The Seeds Were Planted
Summer vacation came to an end and I entered the seventh grade .It was at school that the teacher explained to me how to I could take salt and clean the green film that covered my teeth away. I started brushing my teeth regularly and washing my ears, neck and hands. I bought some Old Spice cologne which masked the smell of my bed wetting urine and began to smell better. Even though I was one of the shortest kids I got on the basketball team. Took part in the school plays, and learned to play the flute from music lessons. My report cards even started to look better. I was an A student in Math and History but received a straight D in deportment. When I turned thirteen I got my social security number and soon had it committed to memory.
I found a job pushing a lawn mower and trimming hedges for a man who lived on Pingree Hill. It provided me with several hours of work a week. The man had cut a long stretch of field and watered it regularly, and then I mowed the grass very short.
In the mornings he would stand behind his house and hit golf balls all over the place while I mowed and cleaned the front yard. It was the first time I had seen anyone doing this and I thought it was silly. He would dress in black and white shoes, long plaid stockings, knickerbockers pants, a nice sweater and a short billed hat. He looked like he was readying himself for church. He would take a tin bucket of little white balls, put them on a small peg and start whacking away.
I asked him about it and he said one day we would go to the country club and I could be his caddy. I had no idea what caddying was all about but when he said he would pay me $2 to carry his bag of clubs around and watch where the ball he hit would go. This sounded better than mowing, raking and trimming hedges so I agreed to go. We drove to Manchester which was about 20 miles away and I got my first look at a country club.
People were walking around in twos and threes, all dressed up, and all hitting golf balls. Mr. Goldstein would tell me to give him a certain club; I would dig it out of his bag, hand it to him, stand to one side and watch where the ball landed. After a while I got bored with it and the bag got heavy as the morning turned into noon. At one point he had to hit the ball over a small pond. When I asked what would happen if he missed and the ball went into the pond, he yelled I should be quiet and just carry his bag. So I shut my mouth and carried his bag. By the time we returned to his house it was late afternoon. I was tired and hungry. He paid me my two dollars and I went home to eat.
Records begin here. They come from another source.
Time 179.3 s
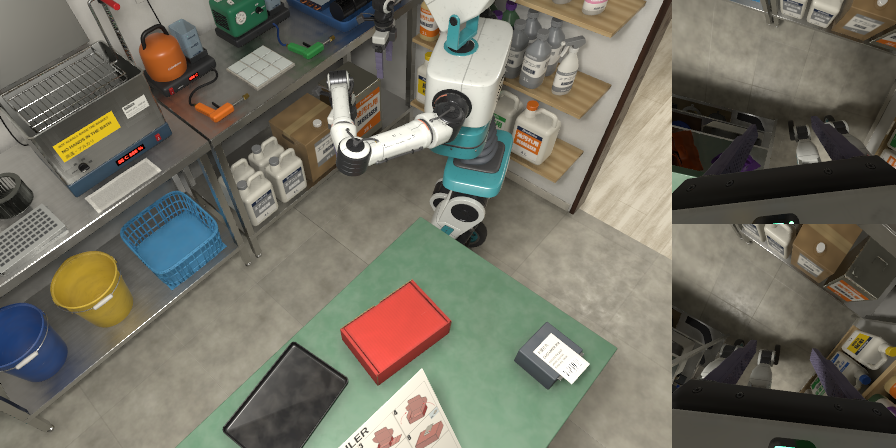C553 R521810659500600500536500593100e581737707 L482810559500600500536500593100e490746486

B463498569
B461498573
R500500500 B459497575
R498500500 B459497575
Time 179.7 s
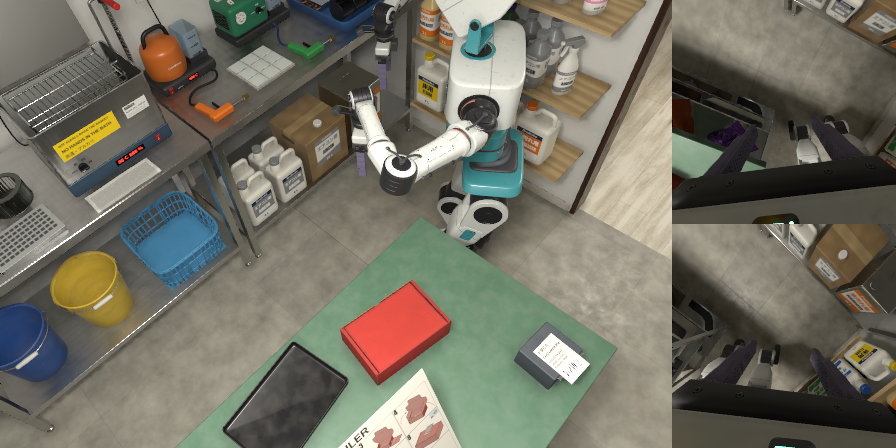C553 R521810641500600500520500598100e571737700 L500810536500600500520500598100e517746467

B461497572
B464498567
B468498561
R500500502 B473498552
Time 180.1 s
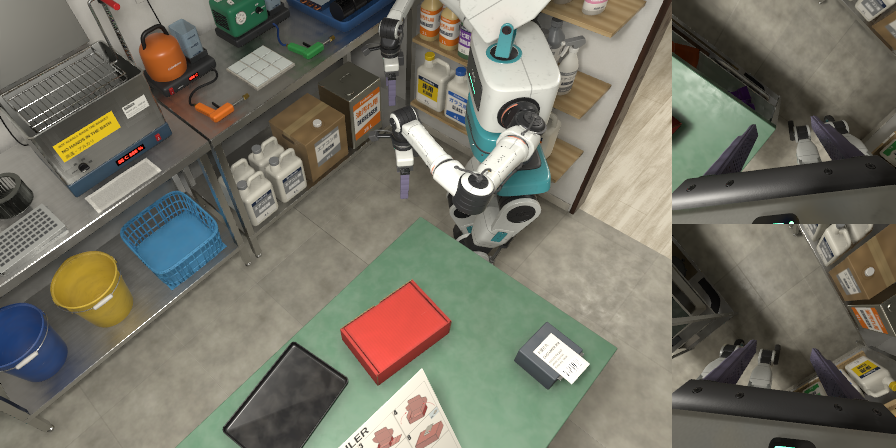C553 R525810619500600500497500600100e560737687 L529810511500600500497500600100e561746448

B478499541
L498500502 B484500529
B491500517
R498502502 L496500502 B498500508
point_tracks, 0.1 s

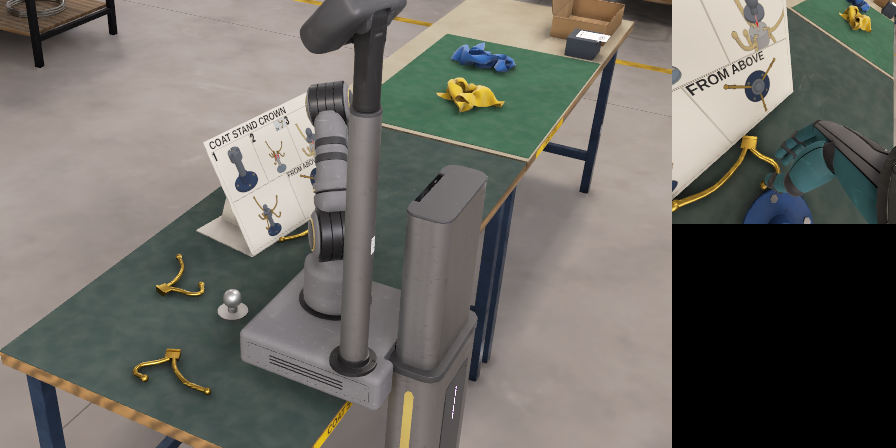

I decided then and there that I did not like being a caddy or playing golf.
One day while mowing the lawn, Mr. Goldstein started quizzing me about his next door neighbors who had just moved into a new house. I said I didn’t know anything about them, but my mother told me they were tight as Jews. He looked at me for a minute and then he told me to go home, that I no longer was to set foot on his property, that my job was terminated. I went home and told my mother I had lost my job. I never figured out why for many years.
Between my house and the woods and the Goldstein’s on the hill, there was a bog. It had several beaver dams and a brook that ran through it. It was my best friend Donald and my favorite places for fishing. We spent many hours there following the brook, catching small spotted brook trout. We also discovered where the ducks nested and a big patch of wild cranberries, we would eat the bright red tart berries we found there.
Alone, one day I decided to follow the brook downstream to see what kind of fishing holes there might be. I came to a gated dirt driveway where the brook crossed the dirt road that lead to my home. Ignoring the “keep out” sign I slipped between the posts and continued to, follow the brook.
I had not gone far when I came upon a large cabin clad in brown cedar shingles with a neat fenced lawn that nestled up to the edge of the brook. There I found a small log dam and a good swimming hole with a white sandy bottom. I stopped and sat, watching the water to see if any trout were feeding on the insects that floated by. I had not been sitting a few minutes when a very fat man walked up to me and asked me what I was doing there. “Fishing” I said... He asked me where I lived and how old I was and what my name was. I answered all of his queries. He said that this was private property and he liked his peace and quiet. “I am an artist and need my peace and you are disturbing it.” I had never met an artist so I asked the man what he did.”Think, draw and paint son.”He answered.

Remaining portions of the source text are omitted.